Entonces abrió los ojos y dejó de sonreír.

Una silueta encapuchada le devolvía la mirada desde el otro lado del parabrisas. A través de la condensación que cubría el cristal vio la boca del cañón de una escopeta. Intentó quitarse a la chica de encima, con la idea instintiva de poner el coche en marcha y largarse de allí. No lo consiguió. El cristal implosionó y el impacto de la perdigonada en la espalda de la chica la arrojó contra él, protegiéndolo involuntariamente. De todos modos, el choque le rompió la nariz y estuvo a punto de dejarle sin sentido. Empapado de la sangre de ella pero sin tener ninguna herida grave, se apretó el cadáver contra el pecho como si fuera un escudo capaz de protegerle de aquel psicópata. Quería gritar pero no podía. Apartó a la chica para alcanzar el asiento del conductor con movimientos torpes y aturdidos. ¿Le había disparado? No lo sabía porque estaba conmocionado, atemorizado como nunca antes en su vida.

Giró la llave en el contacto cuando la portezuela de su lado se abrió y se encontró de nuevo con aquella capucha negra. Impotente, vio cómo la boca de la escopeta se deslizaba hacia él como una serpiente mortífera. El chico empezó a suplicar y llorar mientras la sangre le manaba por la nariz rota. Retrocedió hasta chocar contra el cadáver de la chica.

—¡Por favor! —rogó—. ¡No, Dios mío, no!

Los nueve perdigones le alcanzaron en la cabeza con la fuerza de un martillo gigantesco y cayó contra la joven muerta, a la cual no se le notaba nada por delante, pero tenía la espalda destrozada. Viéndola allí tumbada de espaldas no se sabía qué la había matado. El caso de su novio era más obvio puesto que se había quedado sin cara.

El asesino dejó la escopeta contra el coche y alargó la mano. Colocó un reloj en la muñeca del chico y apoyó el brazo en el salpicadero. Luego palpó el reloj que llevaba la chica. A continuación le quitó el anillo barato de amatista y se lo guardó en un bolsillo. Al joven le arrancó una medalla de San Cristóbal que llevaba colgada del cuello y también se la metió en el bolsillo.

—Lo siento —le dijo al chico—, no eras culpable directo pero sí parte del pecado original. No has muerto en vano. Has reparado un daño que requería ser subsanado. Consuélate con eso.

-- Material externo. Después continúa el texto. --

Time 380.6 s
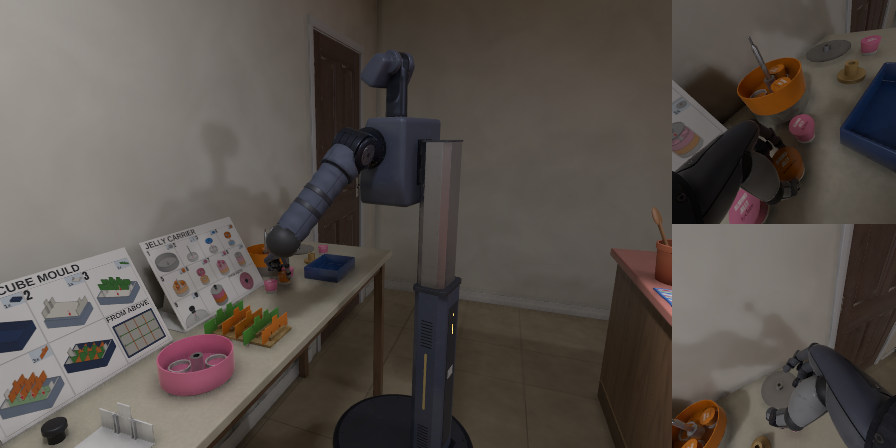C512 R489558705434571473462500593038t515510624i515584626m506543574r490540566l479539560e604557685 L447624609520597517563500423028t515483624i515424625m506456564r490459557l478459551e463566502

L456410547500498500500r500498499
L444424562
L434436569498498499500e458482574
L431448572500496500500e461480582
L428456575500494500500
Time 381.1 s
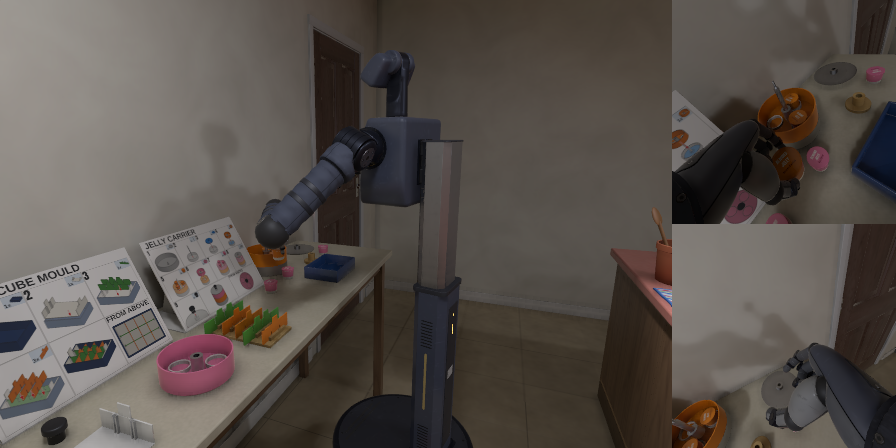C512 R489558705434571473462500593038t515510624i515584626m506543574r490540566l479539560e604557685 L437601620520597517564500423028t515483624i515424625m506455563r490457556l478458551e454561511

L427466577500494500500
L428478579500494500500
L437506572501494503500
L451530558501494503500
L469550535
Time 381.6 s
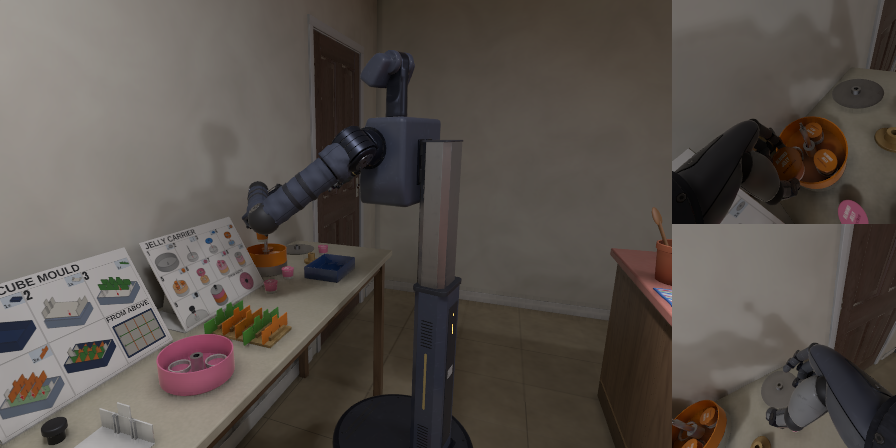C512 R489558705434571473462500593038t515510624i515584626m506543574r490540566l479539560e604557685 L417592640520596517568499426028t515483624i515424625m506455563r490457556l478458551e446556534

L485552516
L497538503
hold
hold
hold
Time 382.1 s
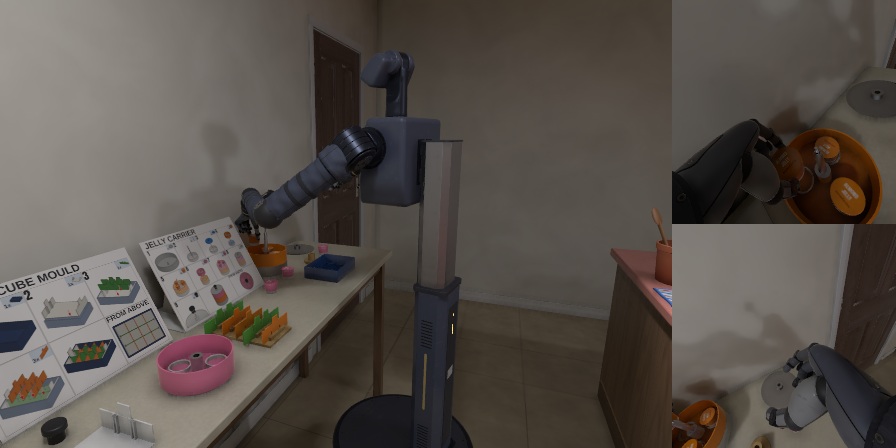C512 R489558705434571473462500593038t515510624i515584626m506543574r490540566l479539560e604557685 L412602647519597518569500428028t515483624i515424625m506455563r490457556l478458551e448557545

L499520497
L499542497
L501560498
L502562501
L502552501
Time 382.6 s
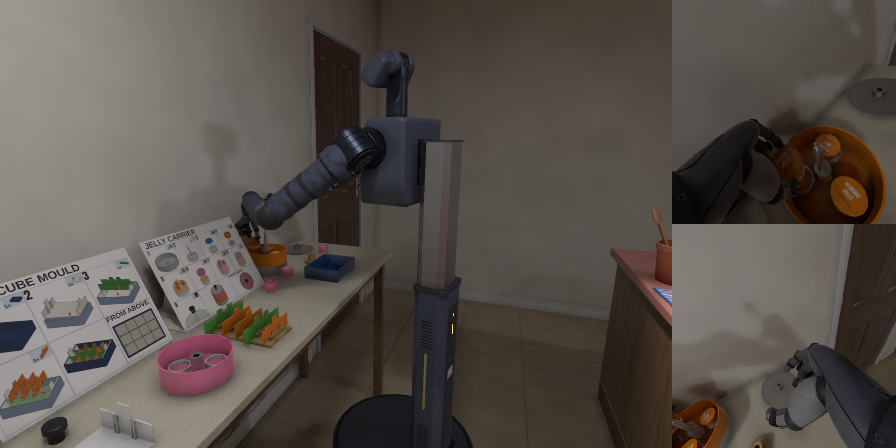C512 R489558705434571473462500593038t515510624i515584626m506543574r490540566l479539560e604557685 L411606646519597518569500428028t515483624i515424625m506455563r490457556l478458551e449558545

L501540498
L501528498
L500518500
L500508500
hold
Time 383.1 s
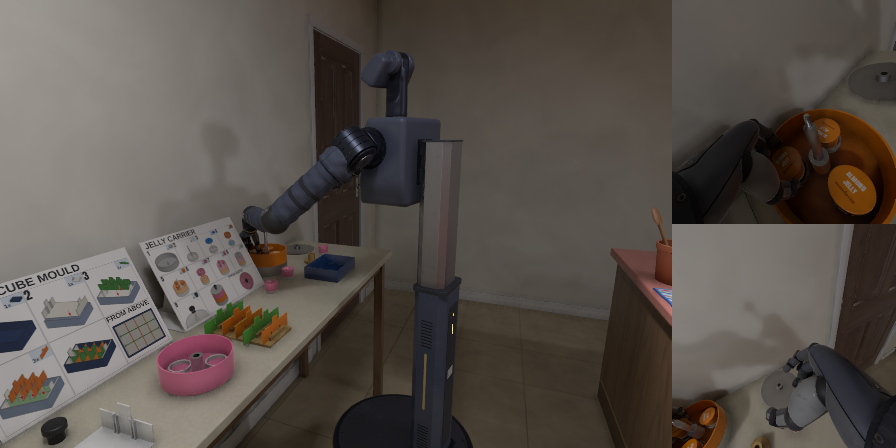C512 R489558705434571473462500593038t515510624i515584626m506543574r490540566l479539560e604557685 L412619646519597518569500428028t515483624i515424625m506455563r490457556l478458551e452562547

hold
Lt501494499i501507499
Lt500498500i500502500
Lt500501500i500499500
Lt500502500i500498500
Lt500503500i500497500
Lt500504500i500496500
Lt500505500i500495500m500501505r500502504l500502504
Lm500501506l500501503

No se molestó en decirle nada a la chica. Extrajo un objeto del bolsillo y lo dejó en el suelo del coche, cerró la puerta y se largó. Cuando la lluvia entró por el parabrisas hecho añicos, los dos jóvenes desnudos parecían estar aferrados el uno al otro. En el suelo yacía el objeto que el asesino había dejado.

Un collar de perro.

Capítulo 6

6

El jefe Williams se pasó por la agencia de King & Maxwell, situada en un edificio de dos plantas de obra vista en pleno centro de la pequeña pero elegante ciudad de Wrightsburg. Anteriormente esa oficina había alojado el bufete de abogados de King.

El jefe se sentó y puso la gorra encima de las rodillas. Con los ojos hinchados y los rasgos tensos informó a King y Michelle del truculento doble homicidio.

—Dejé la policía de Norfolk para no tener que enfrentarme a esta clase de pesadilla —se lamentó luego—. Mi ex mujer insistió en que nos mudáramos aquí para vivir tranquilos. ¡Maldita sea, qué equivocada estaba! ¡No me extraña que nos divorciásemos!

King le dio una taza de café y luego se sentó frente a él. Michelle lo hizo en el brazo del sofá de cuero.

—Esperad a que los periódicos se enteren de esto —prosiguió el jefe—. Y pobre Sylvia. Acababa de terminar la autopsia de aquella mujer y le cayeron dos más.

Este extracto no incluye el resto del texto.